Title :
Efficient Similarity Join for Time Sequences Using Locality Sensitive Hash and Mapreduce
Author :
Dehua Chen ; Liangliang Zheng ; Meng Zhou ; Shoujian Yu
Author_Institution :
Sch. of Comput. Sci. & Technol., Donghua Univ., Shanghai, China
Abstract :
In this paper we study how to efficiently perform similarity join over massive time sequences in parallel using Locality Sensitive Hash and MapReduce. To solve the problem, we proposed a 4-stage approach for time sequences similarity join. Our proposed approach takes as input a set of time sequences, and output pairs of time sequences satisfying a similarity join condition.
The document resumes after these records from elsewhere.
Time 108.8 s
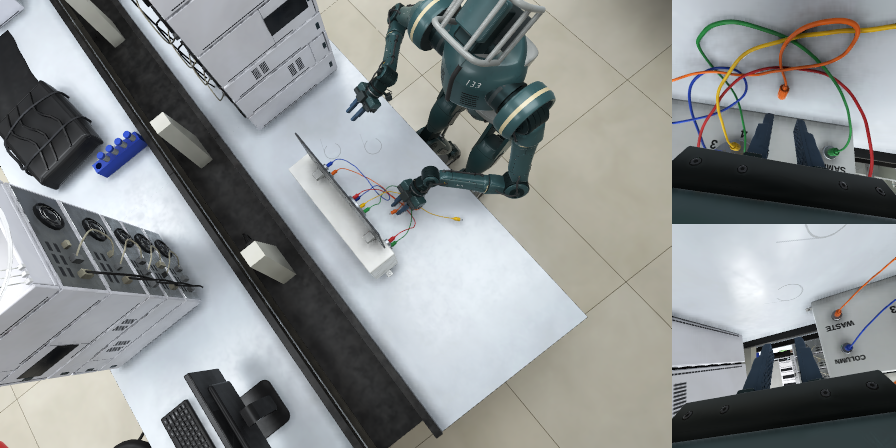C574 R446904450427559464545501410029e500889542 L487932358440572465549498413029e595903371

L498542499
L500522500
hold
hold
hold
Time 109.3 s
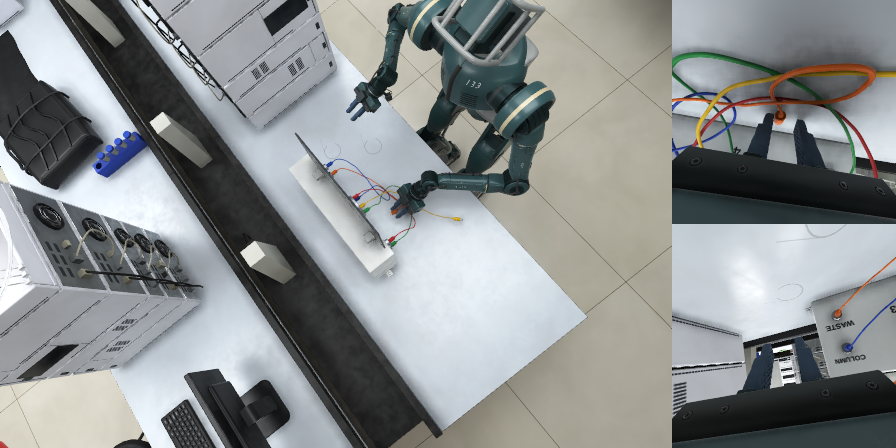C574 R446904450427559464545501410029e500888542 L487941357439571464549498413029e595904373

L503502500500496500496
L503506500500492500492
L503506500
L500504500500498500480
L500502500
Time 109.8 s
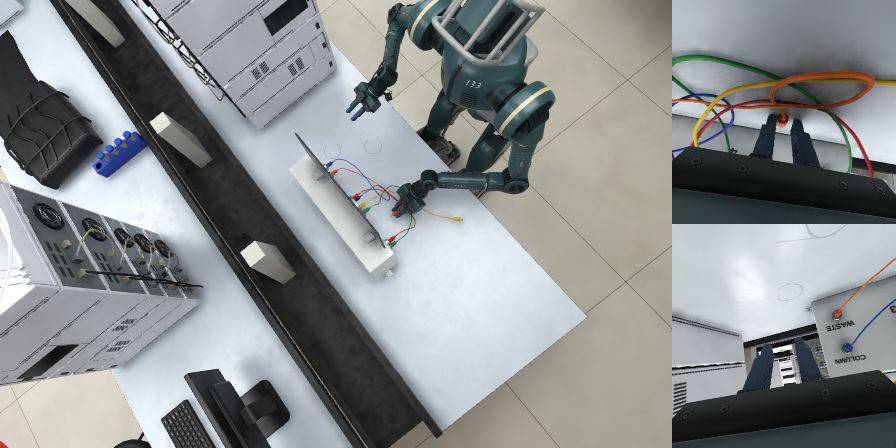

In our approach, we first map each time sequence into the frequency domain using Discrete Fourier Transform to avoid the dimension curse. Secondly, we find the candidate similar time sequence pairs using the Locality Sensitive Hash, which can ensure an efficient pair-wise similarity computation. Thirdly, we also propose solutions for removing duplicated pairs to avoid repeated computation for similarity pairs that are selected as candidate for more than once. Finally, in order to improve the performance of similarity join over massive time sequences, we use the popular MapReduce framework in each step. The experimental results show that our method is efficient and scalable.
Keywords :
parallel algorithms; MapReduce framework; discrete Fourier transform; distributed algorithm; frequency domain; locality sensitive hash; parallel algorithm; time sequences; Data mining; Databases; Discrete Fourier transforms; Time series analysis; Time-frequency analysis; Locality Sensitive Hash; MapReduce; Similarity Join; Time Sequence;
Conference_Titel :
Cloud Computing and Big Data (CloudCom-Asia), 2013 International Conference on
Conference_Location :
Fuzhou
Print_ISBN :
978-1-4799-2829-3
DOI :
10.1109/CLOUDCOM-ASIA.2013.58